Data from: The contribution of marine aggregate-associated bacteria to the accumulation of pathogenic bacteria in oysters: an agent-based model
Cite this dataset
Kramer, Andrew M. et al. (2017). Data from: The contribution of marine aggregate-associated bacteria to the accumulation of pathogenic bacteria in oysters: an agent-based model [Dataset]. Dryad. https://doi.org/10.5061/dryad.m56c1
Bivalves process large volumes of water, leading to their accumulation of bacteria, including potential human pathogens (e.g., vibrios). These bacteria are captured at low efficiencies when freely suspended in the water column, but they also attach to marine aggregates, which are captured with near 100% efficiency. For this reason, and because they are often enriched with heterotrophic bacteria, marine aggregates have been hypothesized to function as important transporters of bacteria into bivalves. The relative contribution of aggregates and unattached bacteria to the accumulation of these cells, however, is unknown.
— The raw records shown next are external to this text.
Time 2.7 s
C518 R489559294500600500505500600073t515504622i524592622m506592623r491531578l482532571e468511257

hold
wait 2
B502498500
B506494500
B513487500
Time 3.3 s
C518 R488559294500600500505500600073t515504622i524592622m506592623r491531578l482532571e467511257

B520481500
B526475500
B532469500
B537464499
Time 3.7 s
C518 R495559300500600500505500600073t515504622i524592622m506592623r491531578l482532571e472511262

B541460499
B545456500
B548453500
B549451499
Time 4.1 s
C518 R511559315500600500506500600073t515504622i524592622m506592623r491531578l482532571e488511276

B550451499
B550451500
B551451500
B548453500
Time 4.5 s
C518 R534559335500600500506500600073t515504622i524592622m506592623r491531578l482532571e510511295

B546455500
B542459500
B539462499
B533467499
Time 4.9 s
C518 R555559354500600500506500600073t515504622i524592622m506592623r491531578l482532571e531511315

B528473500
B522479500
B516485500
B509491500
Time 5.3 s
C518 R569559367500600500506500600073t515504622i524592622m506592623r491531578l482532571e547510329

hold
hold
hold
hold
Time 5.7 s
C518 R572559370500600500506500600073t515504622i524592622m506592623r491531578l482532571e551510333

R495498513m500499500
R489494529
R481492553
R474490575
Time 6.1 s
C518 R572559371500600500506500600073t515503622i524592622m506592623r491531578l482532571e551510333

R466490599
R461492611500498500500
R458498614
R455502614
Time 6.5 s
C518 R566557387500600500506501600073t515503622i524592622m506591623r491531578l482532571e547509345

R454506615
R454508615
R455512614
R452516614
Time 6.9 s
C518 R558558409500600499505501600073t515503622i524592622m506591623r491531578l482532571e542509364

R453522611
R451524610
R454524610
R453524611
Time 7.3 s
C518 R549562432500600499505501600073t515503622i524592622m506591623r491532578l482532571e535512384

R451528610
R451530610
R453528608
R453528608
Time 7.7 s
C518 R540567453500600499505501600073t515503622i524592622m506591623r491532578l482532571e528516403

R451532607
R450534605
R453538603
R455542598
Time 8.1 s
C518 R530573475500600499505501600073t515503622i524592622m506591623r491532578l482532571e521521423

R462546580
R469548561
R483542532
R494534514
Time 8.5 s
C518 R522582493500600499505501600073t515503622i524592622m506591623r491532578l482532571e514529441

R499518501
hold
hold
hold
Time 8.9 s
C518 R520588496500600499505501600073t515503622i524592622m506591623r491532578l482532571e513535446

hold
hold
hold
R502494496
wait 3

We developed an agent-based model to simulate accumulation of vibrio-type bacteria in oysters. Simulations were conducted over a realistic range of concentrations of bacteria and aggregates and incorporated the dependence of pseudofeces production on particulate matter. The model shows that the contribution of aggregate-attached bacteria depends strongly on the unattached bacteria, which form the colonization pool for aggregates and are directly captured by the simulated oysters. The concentration of aggregates is also important, but its effect depends on the concentration of unattached bacteria. At high bacterial concentrations, aggregates contribute the majority of bacteria in the oysters. At low concentrations of unattached bacteria, aggregates have a neutral or even a slightly negative effect on bacterial accumulation. These results provide the first evidence suggesting that the concentration of aggregates could influence uptake of pathogenic bacteria in bivalves and show that the tendency of a bacterial species to remain attached to aggregates is a key factor for understanding species-specific accumulation.